Personal information
- Born: May 8, 1943 Buenos Aires, Argentina
- Died: March 13, 2023 (aged 79) Oklahoma, U.S.
- Listed height: 6 ft 3 in (1.91 m)
- Listed weight: 265 lb (120 kg)

Career information
- High school: Farmington (Farmington, New Mexico, U.S.)
- College: Tulsa (1961-1964)
- NFL draft: 1965 (2nd round, 21st overall pick)
- AFL draft: 1965 (5th round, 33rd overall pick)

Career history
- Denver Broncos (1965–1967); Minnesota Vikings (1967); Chicago Bears (1968); Atlanta Falcons (1969–1970);

Awards and highlights
- 2× All-MVC (1963, 1964);

Career NFL/AFL statistics
- Games played: 58
- Games started: 40
- Stats at Pro Football Reference

= Bob Breitenstein (offensive lineman) =

Argentine gridiron football player (1943–2023)

Robert Corr Breitenstein (May 8, 1943 – March 13, 2023) was a professional American football player in the American Football League (AFL) and National Football League (NFL) for the Denver Broncos, Minnesota Vikings, and Atlanta Falcons. He played college football at the University of Tulsa. He is distinguished as being the first Argentine to play in the NFL.

==Early life==
Breitenstein attended Farmington High School, where he was a teammate of future NFL player Ralph Neely.

Breitenstein accepted a football scholarship from the University of Tulsa. He played as an offensive tackle.

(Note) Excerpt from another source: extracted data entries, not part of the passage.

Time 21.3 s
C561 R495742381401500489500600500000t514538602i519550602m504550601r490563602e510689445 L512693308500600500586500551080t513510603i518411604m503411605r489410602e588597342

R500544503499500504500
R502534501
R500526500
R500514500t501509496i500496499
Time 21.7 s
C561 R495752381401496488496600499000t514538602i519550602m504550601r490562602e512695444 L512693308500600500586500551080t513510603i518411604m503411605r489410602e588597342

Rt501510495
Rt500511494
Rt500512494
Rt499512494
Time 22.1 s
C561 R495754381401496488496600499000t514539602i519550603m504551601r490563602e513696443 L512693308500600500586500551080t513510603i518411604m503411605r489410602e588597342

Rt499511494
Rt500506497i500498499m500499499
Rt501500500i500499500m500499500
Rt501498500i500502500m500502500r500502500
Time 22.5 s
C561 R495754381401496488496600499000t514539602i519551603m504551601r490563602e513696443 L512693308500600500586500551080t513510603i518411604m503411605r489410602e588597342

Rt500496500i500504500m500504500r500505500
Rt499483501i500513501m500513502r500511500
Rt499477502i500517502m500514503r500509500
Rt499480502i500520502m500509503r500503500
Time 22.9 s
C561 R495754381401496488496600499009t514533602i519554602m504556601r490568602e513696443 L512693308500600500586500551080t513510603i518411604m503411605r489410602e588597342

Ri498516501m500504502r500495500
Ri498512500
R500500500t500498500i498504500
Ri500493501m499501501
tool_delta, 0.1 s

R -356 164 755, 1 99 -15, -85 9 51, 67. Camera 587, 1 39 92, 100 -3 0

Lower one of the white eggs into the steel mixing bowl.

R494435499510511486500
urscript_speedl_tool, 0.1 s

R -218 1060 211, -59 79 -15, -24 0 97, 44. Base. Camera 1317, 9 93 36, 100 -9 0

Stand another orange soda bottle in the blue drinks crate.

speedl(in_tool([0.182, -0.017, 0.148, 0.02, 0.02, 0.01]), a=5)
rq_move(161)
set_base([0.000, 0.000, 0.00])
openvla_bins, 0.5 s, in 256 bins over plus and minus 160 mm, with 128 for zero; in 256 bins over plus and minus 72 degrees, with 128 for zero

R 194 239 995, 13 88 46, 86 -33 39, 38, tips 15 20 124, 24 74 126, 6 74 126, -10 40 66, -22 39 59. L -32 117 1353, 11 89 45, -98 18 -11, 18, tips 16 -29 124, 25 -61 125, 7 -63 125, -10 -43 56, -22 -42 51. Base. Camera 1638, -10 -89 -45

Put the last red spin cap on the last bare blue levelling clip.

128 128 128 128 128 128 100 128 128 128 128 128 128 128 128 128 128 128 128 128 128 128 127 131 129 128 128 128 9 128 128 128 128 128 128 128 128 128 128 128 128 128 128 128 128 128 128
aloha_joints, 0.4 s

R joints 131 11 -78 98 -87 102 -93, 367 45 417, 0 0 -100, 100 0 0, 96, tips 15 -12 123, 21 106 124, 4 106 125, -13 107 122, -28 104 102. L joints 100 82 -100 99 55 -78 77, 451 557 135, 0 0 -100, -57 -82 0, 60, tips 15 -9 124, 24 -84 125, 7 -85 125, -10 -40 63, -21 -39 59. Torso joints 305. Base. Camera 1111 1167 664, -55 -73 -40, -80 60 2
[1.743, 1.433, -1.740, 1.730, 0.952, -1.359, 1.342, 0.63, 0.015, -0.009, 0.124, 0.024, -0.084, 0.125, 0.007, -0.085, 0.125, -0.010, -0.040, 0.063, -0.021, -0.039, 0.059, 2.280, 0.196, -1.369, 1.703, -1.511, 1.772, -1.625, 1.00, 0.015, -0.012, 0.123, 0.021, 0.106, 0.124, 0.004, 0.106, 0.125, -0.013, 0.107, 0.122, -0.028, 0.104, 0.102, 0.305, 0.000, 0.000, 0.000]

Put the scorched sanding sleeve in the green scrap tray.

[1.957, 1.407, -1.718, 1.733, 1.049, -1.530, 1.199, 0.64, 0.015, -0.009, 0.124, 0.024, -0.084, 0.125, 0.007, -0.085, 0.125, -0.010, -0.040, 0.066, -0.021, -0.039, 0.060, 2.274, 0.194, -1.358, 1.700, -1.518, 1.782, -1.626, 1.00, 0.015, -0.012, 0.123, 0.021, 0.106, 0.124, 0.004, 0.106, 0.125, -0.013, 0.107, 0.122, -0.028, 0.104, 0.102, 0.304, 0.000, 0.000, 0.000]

As a senior in 1964, he contributed to the team leading the nation in average yards (461.8 yards) and in scoring average per game (38.4 points). He also was a part of the team that defeated Ole Miss, 14–7 in the 1964 Bluebonnet Bowl.

In 1994, he was inducted into the University of Tulsa Athletic Hall of Fame.

==Professional career==
===Denver Broncos===
Breitenstein was selected in the fifth round (33rd overall) of the 1965 AFL draft by the Denver Broncos. He was also selected by the Washington Redskins in the second round (21st overall) of the 1965 NFL draft. He signed with the Broncos, although he later tried to invalidate the contract.

As a rookie, he started in 7 games, while sharing the left tackle position with Lee Bernet. In 1966, he started all 14 games.

On July 1, 1967, he was traded to the Minnesota Vikings in exchange for a fifth round draft choice (#117-Mike Bragg).

===Minnesota Vikings===
On October 5, 1967, he was activated from the taxi squad and played in 11 games. On August 5, 1968, he walked out of training camp in a contract dispute and was placed on the reserve list. On October 19, 1968, he was traded to the Chicago Bears in exchange for a draft pick.

===Chicago Bears===
In 1968, he was declared inactive in 9 games. He was waived on September 16, 1969.

===Atlanta Falcons===
In 1969, he signed with the Atlanta Falcons and played in 10 games. In 1970, after playing in 7 games, he was lost for the year with a knee injury. An automobile accident 9 days before the 1971 training camp complicated the injury and he was not able to recover. He was released on August 23.

==Personal life==
After football, he owned and operated an insurance agency. He was a vice president of the National Football League Players Association for the state of Oklahoma. He appeared in the movie Brian's Song, when the director used actual footage, showing him helping cart running back Gale Sayers off on a stretcher.

Breitenstein died on March 13, 2023, at the age of 79.